Causal Interventions on Continuous Variables: A Case Study on Verb Bias in Steering Vectors for In-Context Learning
Summary
A new method enables causal intervention on continuous variables within language model representations, extending previous work that focused on discrete features like grammatical number. This technique identifies a low-dimensional direction for a graded target variable from activation vectors, then uses this direction to modify vectors towards counterfactual values. Researchers applied this to verb bias, a continuous psycholinguistic feature indicating syntactic structure preferences after a verb. The study demonstrates that verb bias is causally encoded in steering vectors extracted from large language models, with counterfactual edits to verb bias systematically altering downstream structural preferences. While steering vectors also contain error signals potentially driving in-context learning's error-driven updates, these specific aspects are not causally utilized in downstream production. The findings confirm the applicability of causal interventions to continuous variables, though fully linking them to in-context learning remains complex.
Key takeaway
For AI Scientists investigating language model interpretability, this research shows you can causally intervene on continuous internal representations. You should consider applying this method to other graded linguistic or semantic features to understand their influence on model behavior. While connecting these interventions to in-context learning remains challenging, your ability to precisely manipulate features like verb bias offers new avenues for probing model mechanisms. This can improve control over model outputs.
Key insights
Causal interventions can effectively manipulate continuous variables like verb bias in language model steering vectors.
Principles
- Verb bias is causally represented in LLM steering vectors.
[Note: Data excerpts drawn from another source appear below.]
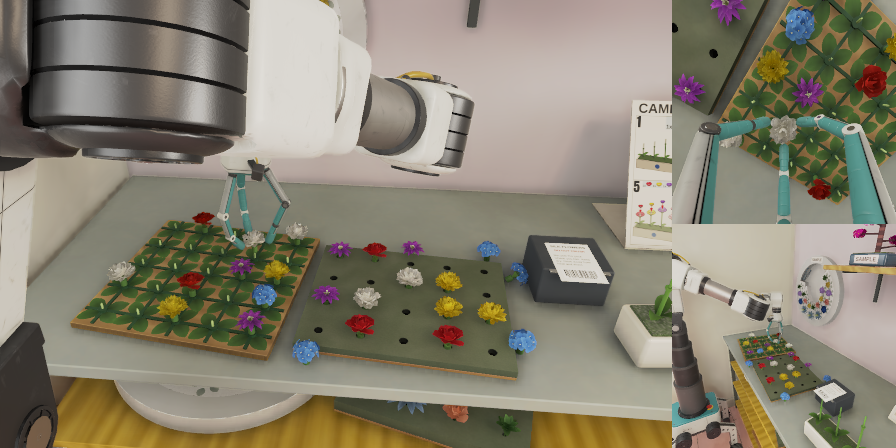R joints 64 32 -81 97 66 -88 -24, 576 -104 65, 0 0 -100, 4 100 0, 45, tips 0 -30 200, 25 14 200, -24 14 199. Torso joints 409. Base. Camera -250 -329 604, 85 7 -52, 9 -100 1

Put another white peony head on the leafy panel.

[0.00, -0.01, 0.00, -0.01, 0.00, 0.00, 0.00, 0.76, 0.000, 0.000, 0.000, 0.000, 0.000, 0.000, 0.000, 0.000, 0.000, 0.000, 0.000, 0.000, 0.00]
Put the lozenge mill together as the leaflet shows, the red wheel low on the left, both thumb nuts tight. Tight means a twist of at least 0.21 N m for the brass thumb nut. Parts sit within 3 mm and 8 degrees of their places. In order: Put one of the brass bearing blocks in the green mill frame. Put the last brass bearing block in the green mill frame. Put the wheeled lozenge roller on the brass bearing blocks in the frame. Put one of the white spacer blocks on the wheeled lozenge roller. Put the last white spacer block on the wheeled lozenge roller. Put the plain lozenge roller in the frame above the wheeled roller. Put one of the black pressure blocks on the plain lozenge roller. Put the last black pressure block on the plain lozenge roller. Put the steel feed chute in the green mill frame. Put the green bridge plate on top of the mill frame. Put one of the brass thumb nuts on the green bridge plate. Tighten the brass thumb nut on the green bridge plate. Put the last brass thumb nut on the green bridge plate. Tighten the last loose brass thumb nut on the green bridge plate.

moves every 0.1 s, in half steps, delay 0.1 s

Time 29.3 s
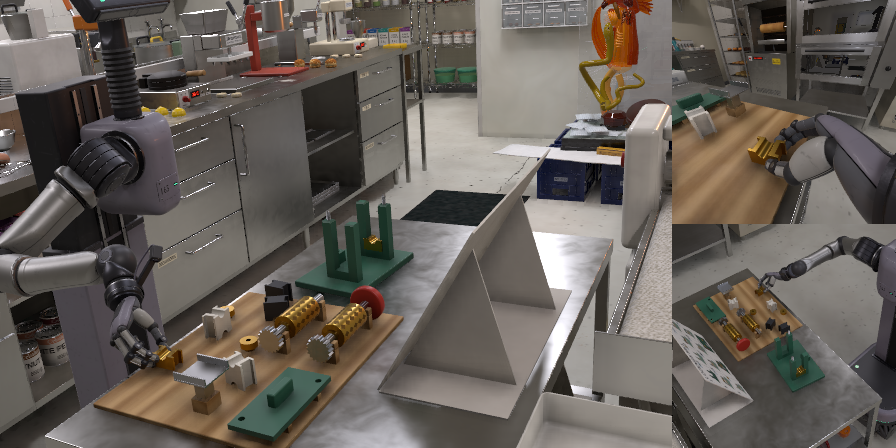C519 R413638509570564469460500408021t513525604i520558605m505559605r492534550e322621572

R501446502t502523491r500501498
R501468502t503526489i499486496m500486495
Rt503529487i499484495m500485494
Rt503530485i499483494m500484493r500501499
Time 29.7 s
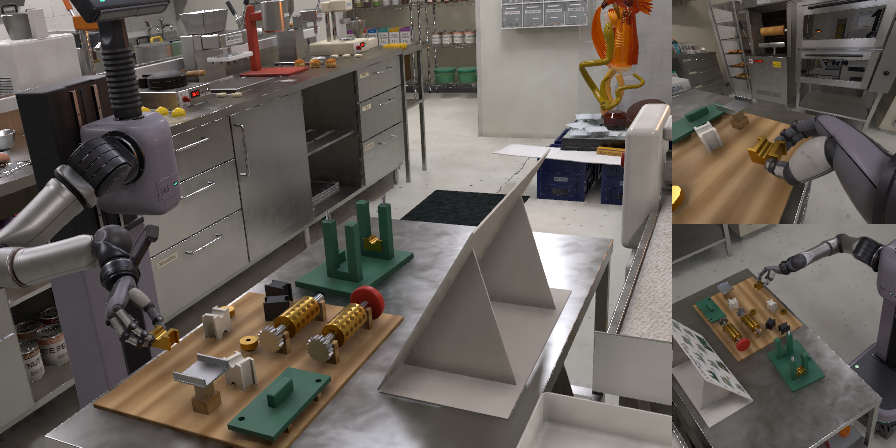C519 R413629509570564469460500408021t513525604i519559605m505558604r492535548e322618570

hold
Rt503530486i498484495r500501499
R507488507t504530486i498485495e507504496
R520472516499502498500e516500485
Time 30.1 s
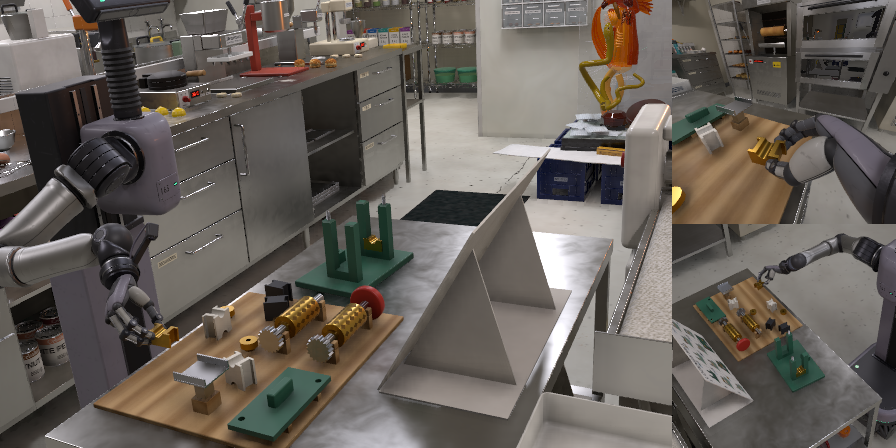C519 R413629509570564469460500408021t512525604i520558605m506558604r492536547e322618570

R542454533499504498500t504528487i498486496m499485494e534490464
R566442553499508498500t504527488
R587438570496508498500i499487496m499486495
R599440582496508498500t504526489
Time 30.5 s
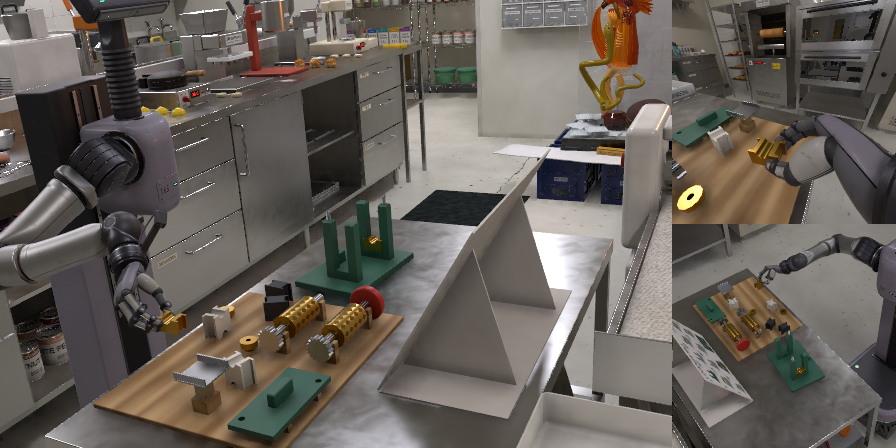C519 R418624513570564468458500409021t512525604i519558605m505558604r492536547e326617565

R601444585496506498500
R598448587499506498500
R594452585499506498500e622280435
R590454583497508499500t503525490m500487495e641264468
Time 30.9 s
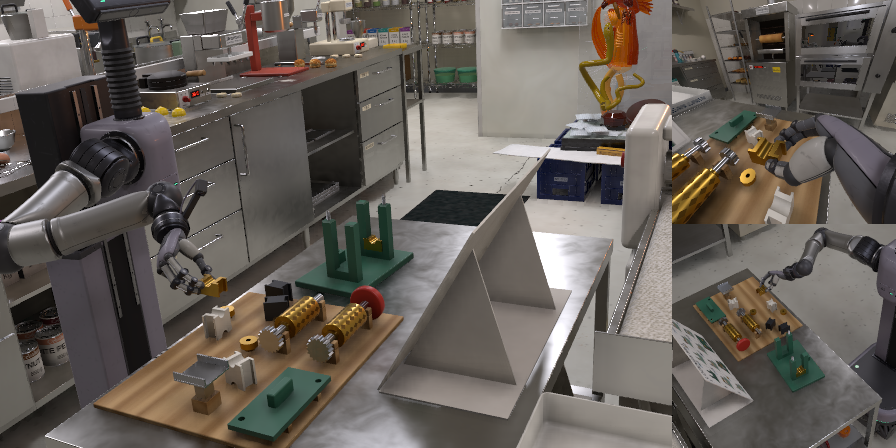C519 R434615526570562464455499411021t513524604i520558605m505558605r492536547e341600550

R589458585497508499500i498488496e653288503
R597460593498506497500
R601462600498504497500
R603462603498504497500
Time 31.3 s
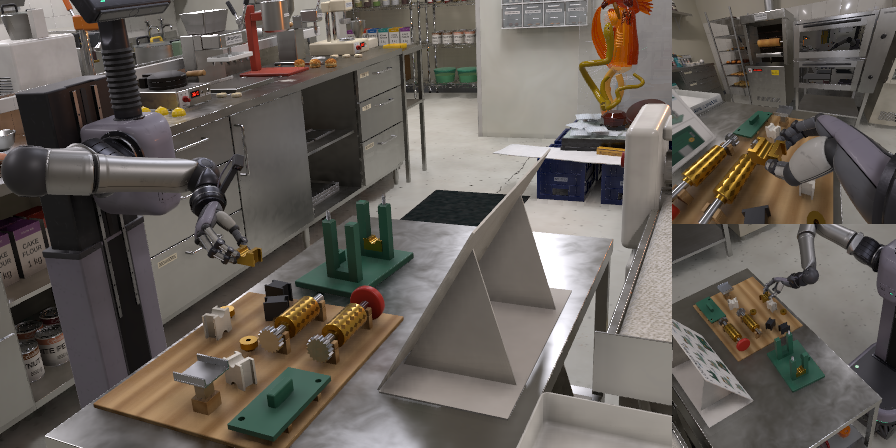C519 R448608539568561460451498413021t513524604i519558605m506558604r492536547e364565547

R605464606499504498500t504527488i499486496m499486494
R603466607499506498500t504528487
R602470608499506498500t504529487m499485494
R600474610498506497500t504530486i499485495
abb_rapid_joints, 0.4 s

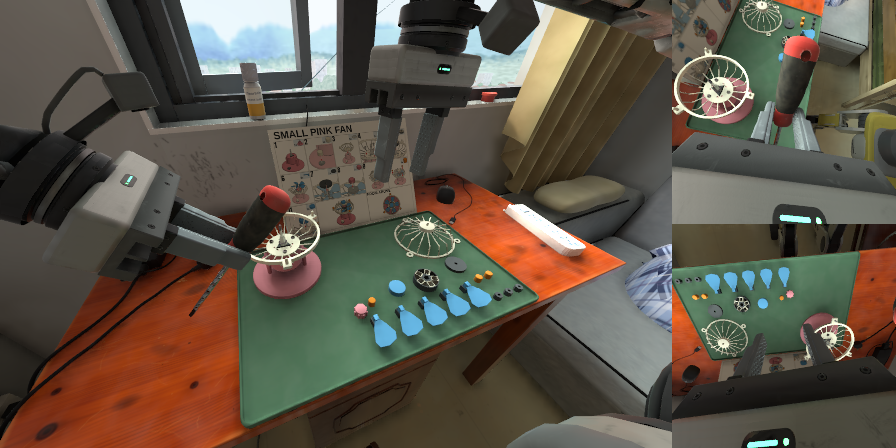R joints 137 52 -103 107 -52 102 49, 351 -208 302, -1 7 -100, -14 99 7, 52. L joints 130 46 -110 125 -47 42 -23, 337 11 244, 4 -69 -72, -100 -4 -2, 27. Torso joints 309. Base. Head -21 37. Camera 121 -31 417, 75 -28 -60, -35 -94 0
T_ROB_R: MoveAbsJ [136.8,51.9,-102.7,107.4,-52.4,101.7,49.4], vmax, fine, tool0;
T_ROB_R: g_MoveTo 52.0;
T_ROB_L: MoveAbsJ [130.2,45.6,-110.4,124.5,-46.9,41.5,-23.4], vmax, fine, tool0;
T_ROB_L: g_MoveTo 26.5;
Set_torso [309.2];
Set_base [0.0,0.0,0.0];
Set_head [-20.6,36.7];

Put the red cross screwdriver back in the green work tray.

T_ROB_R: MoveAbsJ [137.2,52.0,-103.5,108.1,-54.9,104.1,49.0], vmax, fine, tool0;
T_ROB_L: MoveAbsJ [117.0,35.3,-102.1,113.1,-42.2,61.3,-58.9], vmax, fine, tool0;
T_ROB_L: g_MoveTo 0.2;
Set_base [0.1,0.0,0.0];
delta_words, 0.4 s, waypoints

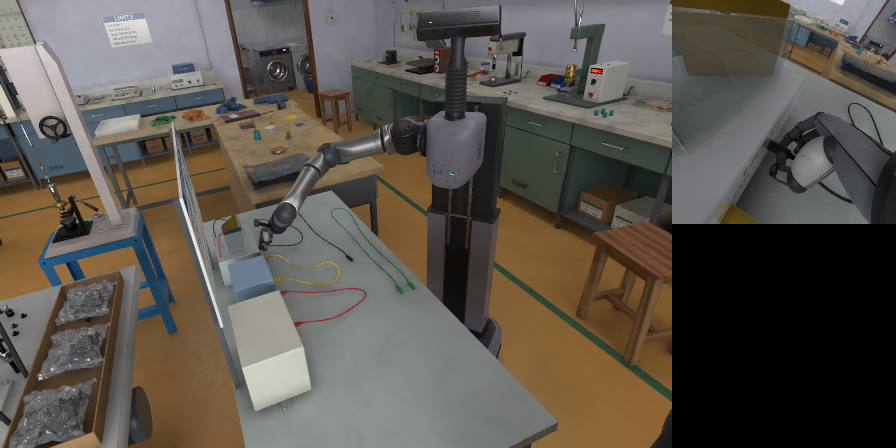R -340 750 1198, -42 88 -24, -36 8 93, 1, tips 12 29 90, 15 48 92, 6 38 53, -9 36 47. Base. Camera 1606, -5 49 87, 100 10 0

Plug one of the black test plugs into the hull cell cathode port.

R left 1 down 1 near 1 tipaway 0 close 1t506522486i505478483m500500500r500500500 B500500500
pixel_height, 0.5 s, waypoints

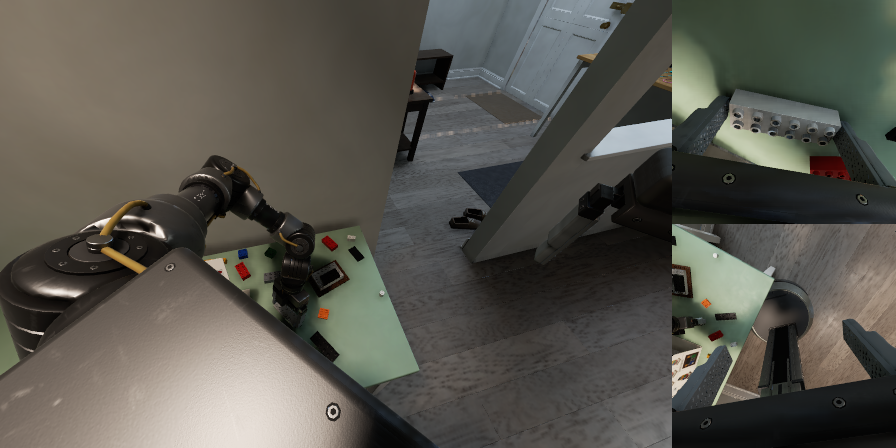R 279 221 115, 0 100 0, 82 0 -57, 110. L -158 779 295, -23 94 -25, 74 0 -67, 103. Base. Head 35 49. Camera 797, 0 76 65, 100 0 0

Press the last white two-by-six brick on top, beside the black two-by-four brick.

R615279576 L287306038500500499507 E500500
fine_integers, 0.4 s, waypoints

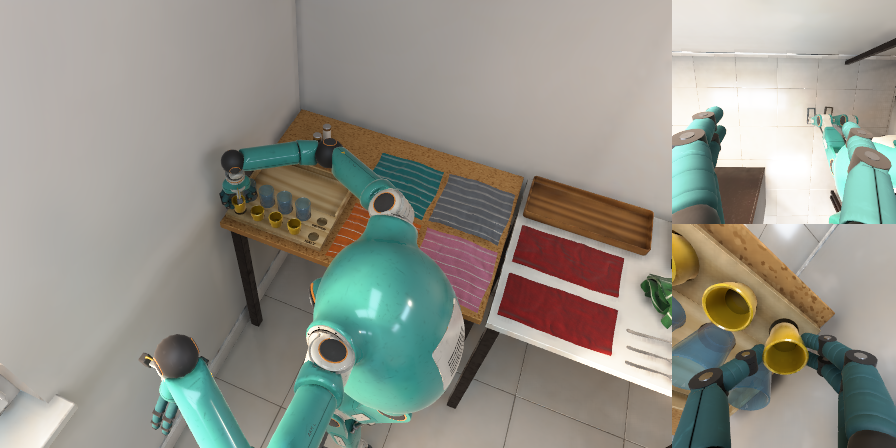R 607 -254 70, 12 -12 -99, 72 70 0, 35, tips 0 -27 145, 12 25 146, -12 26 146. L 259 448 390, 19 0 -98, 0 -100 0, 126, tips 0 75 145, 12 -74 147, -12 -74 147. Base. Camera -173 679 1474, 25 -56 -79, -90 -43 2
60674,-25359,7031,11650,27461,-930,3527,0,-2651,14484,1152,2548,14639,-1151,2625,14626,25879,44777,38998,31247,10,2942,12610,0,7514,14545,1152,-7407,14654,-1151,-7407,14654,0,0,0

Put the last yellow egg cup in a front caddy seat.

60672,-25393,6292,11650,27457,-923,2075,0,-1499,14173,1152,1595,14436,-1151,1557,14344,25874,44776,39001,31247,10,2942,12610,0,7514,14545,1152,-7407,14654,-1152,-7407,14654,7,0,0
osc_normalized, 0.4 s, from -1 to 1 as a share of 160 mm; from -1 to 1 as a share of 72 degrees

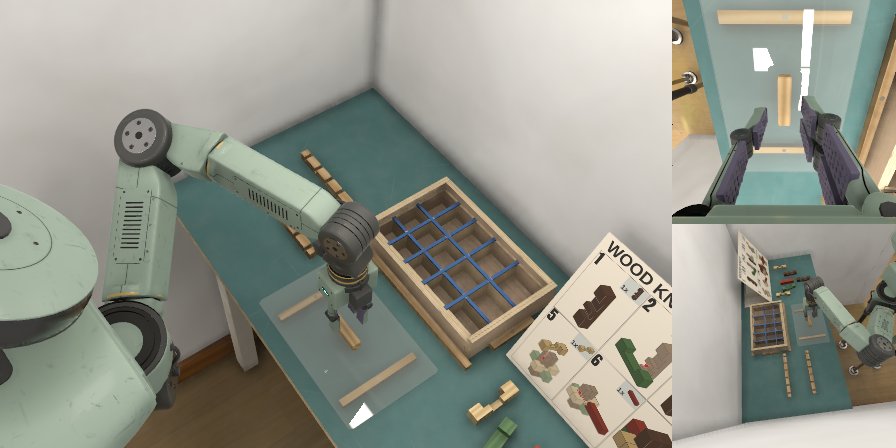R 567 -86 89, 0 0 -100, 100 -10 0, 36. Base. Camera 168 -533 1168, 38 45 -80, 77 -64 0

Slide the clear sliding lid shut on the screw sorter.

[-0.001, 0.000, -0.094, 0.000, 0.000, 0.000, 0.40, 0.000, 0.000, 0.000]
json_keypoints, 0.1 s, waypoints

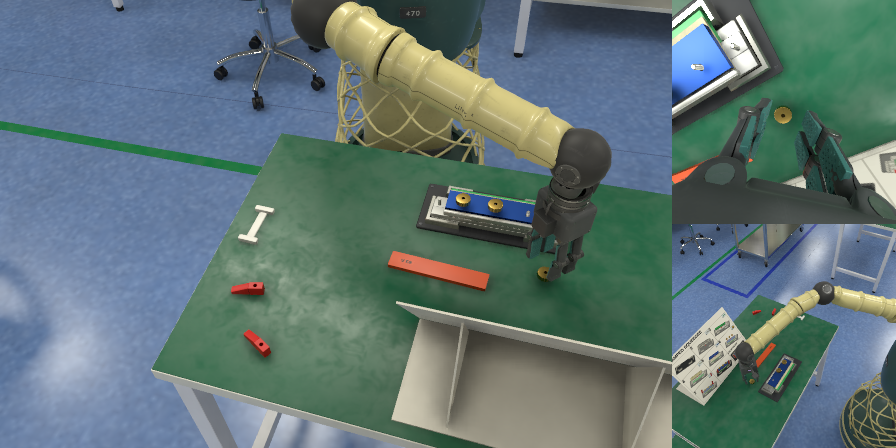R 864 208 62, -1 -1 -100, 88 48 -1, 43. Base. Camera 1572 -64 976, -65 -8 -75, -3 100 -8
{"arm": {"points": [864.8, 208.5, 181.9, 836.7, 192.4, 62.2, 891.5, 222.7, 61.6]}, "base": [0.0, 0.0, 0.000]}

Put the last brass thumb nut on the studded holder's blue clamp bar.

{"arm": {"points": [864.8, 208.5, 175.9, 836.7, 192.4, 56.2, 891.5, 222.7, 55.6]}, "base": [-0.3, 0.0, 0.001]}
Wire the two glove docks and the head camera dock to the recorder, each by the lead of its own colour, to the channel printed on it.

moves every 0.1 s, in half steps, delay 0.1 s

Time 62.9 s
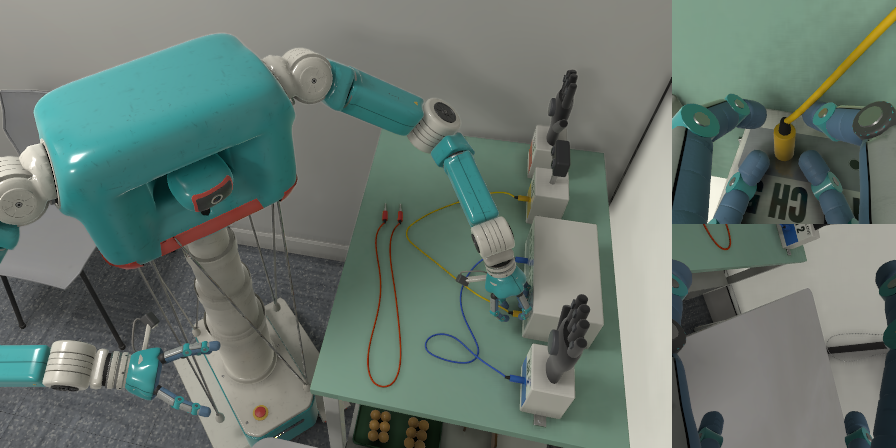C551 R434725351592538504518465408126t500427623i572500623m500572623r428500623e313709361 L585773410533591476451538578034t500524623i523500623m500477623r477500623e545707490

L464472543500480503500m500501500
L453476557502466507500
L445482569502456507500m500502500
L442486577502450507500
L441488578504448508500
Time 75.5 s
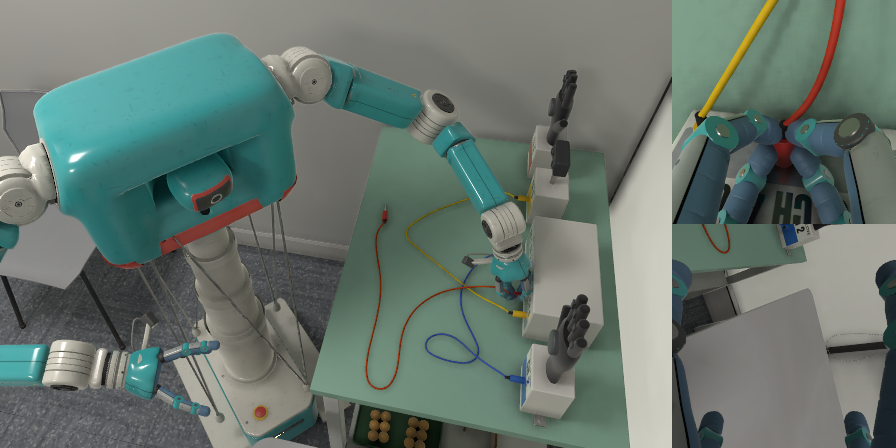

- Counterfactual edits shift downstream structural preferences.
Method
Localize a low-dimensional direction for a graded target variable from activation vectors, then edit vectors towards counterfactual target values using this direction.
In practice
- Manipulate continuous linguistic features in LLMs.
- Investigate causal links between internal states and output.
Topics
- Causal Intervention
- Continuous Variables
- Language Models
- Steering Vectors
- Verb Bias
- In-Context Learning
Best for: NLP Engineer, AI Scientist, Research Scientist
Related on AIssential
Editorial summary, takeaway, and curation by AIssential. Original article published by Computation and Language.